On Nov 6, 2009, at 2:35 PM, Mark Robson wrote:

2009/11/6 Joe Stump <joe@joestump.net>

Can you explain what you mean by lack of load balancing?


Nothing in Cassandra attempts to ensure that your data are equally spread over the different nodes (yet; there are several bugs open to this effect).

That's not true from my understanding. It won't put three copies on the same node. The key word, I suppose, is "equally". 

If you use the OrderedPartitioner, in all likelihood your data will be very unevenly spread to the point where most of your servers aren't used at all.
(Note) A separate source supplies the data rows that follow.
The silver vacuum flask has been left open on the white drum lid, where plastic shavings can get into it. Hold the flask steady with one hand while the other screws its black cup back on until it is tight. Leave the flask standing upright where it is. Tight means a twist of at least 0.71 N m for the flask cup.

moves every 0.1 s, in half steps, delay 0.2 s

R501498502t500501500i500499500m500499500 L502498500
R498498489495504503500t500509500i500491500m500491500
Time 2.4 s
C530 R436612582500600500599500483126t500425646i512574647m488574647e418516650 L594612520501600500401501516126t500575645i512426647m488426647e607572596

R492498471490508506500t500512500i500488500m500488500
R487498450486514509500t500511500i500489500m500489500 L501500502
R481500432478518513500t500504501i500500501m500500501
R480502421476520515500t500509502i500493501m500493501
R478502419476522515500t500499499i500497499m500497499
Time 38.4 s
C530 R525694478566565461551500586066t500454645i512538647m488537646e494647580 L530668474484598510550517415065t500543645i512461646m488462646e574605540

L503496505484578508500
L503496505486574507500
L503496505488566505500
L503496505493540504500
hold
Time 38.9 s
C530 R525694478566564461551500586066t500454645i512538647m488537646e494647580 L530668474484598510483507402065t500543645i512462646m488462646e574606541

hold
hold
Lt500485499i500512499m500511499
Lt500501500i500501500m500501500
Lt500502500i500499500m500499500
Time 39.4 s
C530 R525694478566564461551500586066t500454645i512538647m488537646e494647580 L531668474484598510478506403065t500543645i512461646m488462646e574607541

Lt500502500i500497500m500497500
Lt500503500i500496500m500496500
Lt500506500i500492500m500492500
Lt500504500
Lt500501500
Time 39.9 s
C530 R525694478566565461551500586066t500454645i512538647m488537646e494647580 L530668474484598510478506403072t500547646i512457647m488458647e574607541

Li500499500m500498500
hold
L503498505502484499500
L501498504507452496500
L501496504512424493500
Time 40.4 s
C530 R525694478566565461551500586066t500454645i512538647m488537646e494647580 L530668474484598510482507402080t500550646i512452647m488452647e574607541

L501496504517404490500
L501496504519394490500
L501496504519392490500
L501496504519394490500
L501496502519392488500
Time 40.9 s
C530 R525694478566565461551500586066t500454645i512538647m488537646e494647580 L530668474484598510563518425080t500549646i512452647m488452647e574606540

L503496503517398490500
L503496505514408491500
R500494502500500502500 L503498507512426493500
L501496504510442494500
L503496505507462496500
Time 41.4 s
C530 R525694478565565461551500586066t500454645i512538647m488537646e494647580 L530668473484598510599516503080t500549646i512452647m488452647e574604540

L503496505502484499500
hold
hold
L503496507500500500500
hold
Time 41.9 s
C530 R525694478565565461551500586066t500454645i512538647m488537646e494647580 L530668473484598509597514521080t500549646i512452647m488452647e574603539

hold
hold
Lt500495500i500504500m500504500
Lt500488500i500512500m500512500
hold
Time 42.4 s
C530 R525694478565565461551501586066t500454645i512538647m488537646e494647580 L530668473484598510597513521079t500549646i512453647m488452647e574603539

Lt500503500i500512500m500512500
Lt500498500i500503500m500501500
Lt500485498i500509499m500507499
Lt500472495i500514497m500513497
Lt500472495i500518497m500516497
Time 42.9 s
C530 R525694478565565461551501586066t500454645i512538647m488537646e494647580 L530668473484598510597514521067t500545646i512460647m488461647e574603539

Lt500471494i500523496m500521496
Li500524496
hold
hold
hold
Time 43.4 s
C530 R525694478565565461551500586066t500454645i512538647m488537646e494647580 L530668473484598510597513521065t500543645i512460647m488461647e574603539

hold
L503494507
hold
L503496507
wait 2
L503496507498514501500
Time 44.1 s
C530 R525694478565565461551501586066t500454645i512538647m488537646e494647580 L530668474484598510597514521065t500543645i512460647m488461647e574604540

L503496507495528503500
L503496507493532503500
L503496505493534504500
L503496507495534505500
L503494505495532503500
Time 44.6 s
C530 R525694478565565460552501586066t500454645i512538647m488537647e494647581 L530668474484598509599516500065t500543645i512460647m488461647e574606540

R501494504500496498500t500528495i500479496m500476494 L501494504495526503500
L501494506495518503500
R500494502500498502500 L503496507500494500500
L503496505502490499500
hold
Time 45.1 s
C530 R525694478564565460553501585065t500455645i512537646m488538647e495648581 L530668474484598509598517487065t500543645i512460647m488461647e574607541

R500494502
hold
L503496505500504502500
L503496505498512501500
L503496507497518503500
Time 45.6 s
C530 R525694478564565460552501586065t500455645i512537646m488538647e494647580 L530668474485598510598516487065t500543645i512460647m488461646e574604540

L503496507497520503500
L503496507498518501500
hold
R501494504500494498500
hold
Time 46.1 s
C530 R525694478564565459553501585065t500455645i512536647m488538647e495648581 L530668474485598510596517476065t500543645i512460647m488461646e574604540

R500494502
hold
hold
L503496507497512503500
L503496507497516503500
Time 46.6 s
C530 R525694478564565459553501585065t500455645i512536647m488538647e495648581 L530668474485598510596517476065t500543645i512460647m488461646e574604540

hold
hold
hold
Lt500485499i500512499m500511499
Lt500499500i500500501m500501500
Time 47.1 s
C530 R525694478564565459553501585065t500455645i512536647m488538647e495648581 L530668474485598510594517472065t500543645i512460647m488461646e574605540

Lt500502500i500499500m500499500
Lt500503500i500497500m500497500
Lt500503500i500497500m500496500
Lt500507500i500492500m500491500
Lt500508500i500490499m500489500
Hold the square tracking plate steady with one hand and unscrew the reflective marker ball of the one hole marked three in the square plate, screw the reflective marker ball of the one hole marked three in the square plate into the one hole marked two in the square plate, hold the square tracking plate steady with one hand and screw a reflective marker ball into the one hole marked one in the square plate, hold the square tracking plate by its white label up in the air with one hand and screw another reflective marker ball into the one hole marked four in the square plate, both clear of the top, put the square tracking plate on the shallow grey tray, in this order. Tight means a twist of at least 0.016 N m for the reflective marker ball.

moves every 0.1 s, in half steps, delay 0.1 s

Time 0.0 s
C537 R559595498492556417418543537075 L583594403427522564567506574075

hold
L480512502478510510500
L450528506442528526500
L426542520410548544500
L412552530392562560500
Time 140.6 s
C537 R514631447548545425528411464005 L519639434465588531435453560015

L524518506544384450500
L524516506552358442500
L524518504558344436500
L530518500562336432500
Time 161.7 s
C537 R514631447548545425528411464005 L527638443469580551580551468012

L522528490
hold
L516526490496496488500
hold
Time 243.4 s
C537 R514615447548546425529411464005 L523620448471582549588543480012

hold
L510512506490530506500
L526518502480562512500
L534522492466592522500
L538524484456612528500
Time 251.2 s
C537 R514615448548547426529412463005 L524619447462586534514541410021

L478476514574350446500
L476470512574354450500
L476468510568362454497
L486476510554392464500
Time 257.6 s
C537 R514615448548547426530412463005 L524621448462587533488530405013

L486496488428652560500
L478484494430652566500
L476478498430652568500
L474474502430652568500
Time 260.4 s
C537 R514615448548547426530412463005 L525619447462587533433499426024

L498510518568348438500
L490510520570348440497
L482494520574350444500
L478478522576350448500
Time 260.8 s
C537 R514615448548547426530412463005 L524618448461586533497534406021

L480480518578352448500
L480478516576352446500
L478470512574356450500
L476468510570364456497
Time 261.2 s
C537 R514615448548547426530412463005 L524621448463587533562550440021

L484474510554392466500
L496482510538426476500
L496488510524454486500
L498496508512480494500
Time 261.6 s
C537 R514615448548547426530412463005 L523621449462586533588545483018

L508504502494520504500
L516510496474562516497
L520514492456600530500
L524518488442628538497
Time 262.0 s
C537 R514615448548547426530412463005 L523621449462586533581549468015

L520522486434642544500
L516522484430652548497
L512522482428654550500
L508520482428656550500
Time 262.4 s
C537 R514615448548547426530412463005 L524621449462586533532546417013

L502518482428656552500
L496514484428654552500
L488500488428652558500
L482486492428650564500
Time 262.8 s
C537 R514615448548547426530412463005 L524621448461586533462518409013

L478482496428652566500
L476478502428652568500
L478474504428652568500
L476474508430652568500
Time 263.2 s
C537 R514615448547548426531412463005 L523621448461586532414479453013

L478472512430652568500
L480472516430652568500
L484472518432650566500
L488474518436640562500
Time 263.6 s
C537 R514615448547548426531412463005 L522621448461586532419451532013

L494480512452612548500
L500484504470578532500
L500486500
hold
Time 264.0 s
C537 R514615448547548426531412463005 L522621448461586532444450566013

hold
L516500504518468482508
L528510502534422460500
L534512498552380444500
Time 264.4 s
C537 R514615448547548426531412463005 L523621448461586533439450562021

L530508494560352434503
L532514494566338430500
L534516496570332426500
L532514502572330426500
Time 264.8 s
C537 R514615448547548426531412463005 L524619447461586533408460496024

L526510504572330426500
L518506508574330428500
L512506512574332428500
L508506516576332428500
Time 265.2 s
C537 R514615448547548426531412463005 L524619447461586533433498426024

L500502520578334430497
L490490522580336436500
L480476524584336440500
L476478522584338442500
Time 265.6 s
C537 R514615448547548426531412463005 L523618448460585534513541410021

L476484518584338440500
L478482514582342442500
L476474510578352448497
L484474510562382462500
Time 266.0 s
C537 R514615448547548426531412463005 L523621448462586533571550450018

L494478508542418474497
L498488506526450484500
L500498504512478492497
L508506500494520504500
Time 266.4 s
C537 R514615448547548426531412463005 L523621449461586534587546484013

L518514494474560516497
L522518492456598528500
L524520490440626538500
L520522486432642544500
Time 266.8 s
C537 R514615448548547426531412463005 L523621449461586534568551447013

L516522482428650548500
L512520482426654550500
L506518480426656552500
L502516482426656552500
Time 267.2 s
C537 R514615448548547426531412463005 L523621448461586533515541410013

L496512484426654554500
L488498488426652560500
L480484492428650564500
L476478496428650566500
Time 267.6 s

This obviously doesn't scale.

The RandomPartitioner is better because the hashing it does causes data to spread out, but the tokens are still chosen randomly so there's no way to guarantee that machines get equal or even similar(ish) amounts of data.

We've answered this by creating our own partitioners, which Cassandra makes pluggable. Took one of our guys about two full days to have something up and running. Also, there's no way to guarantee anything for the most part in distributed computing.

I think you're misleading people, though, with the notion that a. Cassandra doesn't have load balancing (it does, in many ways) and b. It doesn't scale. Digg and Facebook both use it in production and while it might not be battle hardened and fully tested, it's definitely working for them well under high load.

--Joe